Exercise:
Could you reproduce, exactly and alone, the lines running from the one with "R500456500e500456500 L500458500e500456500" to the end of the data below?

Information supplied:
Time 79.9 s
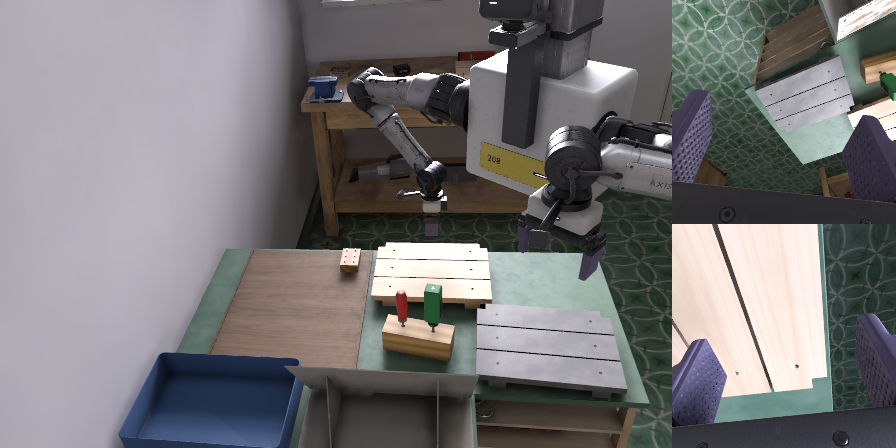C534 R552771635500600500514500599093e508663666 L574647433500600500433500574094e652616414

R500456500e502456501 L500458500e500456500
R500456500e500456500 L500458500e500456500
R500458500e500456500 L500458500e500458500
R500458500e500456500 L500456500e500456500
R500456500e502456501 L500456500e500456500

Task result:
R500456500e500456500 L500458500e500456500
R500458500e500456500 L500458500e500458500
R500458500e500456500 L500456500e500456500
R500456500e502456501 L500456500e500456500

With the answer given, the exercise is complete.